Utilization of custom electron bolus in head and neck radiotherapy

Abstract

Conventional methods of treating superficial head and neck tumors, such as the wedge pair technique or the use of multiple electron fields of varying energies, can result in excellent tumor control. However, in some cases, these techniques irradiate healthy tissue unnecessarily and/or create hot and cold spots in junction regions, particularly in patients with complex surface contour modification or varying planning target volume (PTV) thickness. The objective of this work is to demonstrate how bolus electron conformal therapy can be used for these patients. Two patients treated using this technique are presented. The first patient was diagnosed with malignant fibrous histiocytoma involving the right ear concha and was treated with 12-MeV electrons. The second patient was diagnosed with acinic cell carcinoma of the left parotid gland and was treated with 20-MeV electrons after having undergone a complete parotidectomy. Each patient's bolus was designed using bolus design tools implemented in an in-house treatment-planning system (TPS). The bolus was fabricated using a computer-controlled milling machine. As part of the quality assurance process to ensure proper fabrication and placement of the bolus, the patients underwent a second computed tomography (CT) scan with the bolus in place. Using that data, the final dose distribution was computed using the Philips Pinnacle(3) TPS (Philips Medical Systems, Andover, MA). Results showed that the 90% isodose surface conformed well to the PTV and that the dose to critical structures such as cord, brain, and lung was well below tolerance limits. Both patients showed no evidence of disease six months post-radiotherapy. In conclusion, electron bolus conformal therapy is a viable option for treating head and neck tumors, particularly patients having a variable thickness PTV or surface anatomy with surgical defects.
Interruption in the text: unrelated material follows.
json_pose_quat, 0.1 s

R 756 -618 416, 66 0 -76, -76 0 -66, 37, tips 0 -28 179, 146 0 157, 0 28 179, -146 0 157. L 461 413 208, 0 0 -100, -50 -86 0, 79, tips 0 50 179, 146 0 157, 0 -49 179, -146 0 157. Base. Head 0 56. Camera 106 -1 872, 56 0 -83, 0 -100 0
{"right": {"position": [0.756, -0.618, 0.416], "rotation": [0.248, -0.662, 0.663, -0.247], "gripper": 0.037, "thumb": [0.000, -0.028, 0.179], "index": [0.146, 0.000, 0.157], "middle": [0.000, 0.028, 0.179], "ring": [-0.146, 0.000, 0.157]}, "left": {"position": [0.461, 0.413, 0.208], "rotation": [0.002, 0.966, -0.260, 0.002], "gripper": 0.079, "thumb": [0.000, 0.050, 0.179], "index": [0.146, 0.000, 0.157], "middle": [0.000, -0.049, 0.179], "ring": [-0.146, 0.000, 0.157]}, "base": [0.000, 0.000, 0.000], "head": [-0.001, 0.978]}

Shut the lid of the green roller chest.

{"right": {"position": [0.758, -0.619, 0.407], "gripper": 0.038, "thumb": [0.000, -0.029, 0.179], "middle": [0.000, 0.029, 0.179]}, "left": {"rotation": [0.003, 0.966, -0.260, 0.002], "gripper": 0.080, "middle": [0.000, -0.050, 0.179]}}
Figure 1. (Color) View of Patient 1 immobilization. A thermal plastic patient immobilization system (Aquaplast, Wycoff, NJ) is used to immobilize the patient's head and neck.

Figure 2. (Color) Transverse CT slices of Patient 1 showing the location, depth, and shape of the parotid PTV at various levels.

Figure 3. (Color) Transverse and sagittal isodose distribution (Gy) for initial bolus design plan for Patient 1. A dose of 60 Gy was prescribed to the 90% of the given dose using 12 MeV electrons. The PTV is indicated with the yellow contour.

Figure 4. (Color) (a) Custom electron bolus proximal surface used to treat Patient 1. The proximal side is designed to modulate the penetration of the electron beam to match the PTV. (b) Custom electron bolus distal surface used to treat Patient 1. The distal side is designed to match the patient skin surface.

Figure 5. (Color) The custom 3D electron bolus in treatment position for Patient 1.

Figure 6. (Color) Comparison of isodose distribution with bolus in place QA plan and bolus design plan for Patient 1 (Note: Prescription 60 Gy at 90% i.e. 90% 2D plan equals 60 Gy 3D plan).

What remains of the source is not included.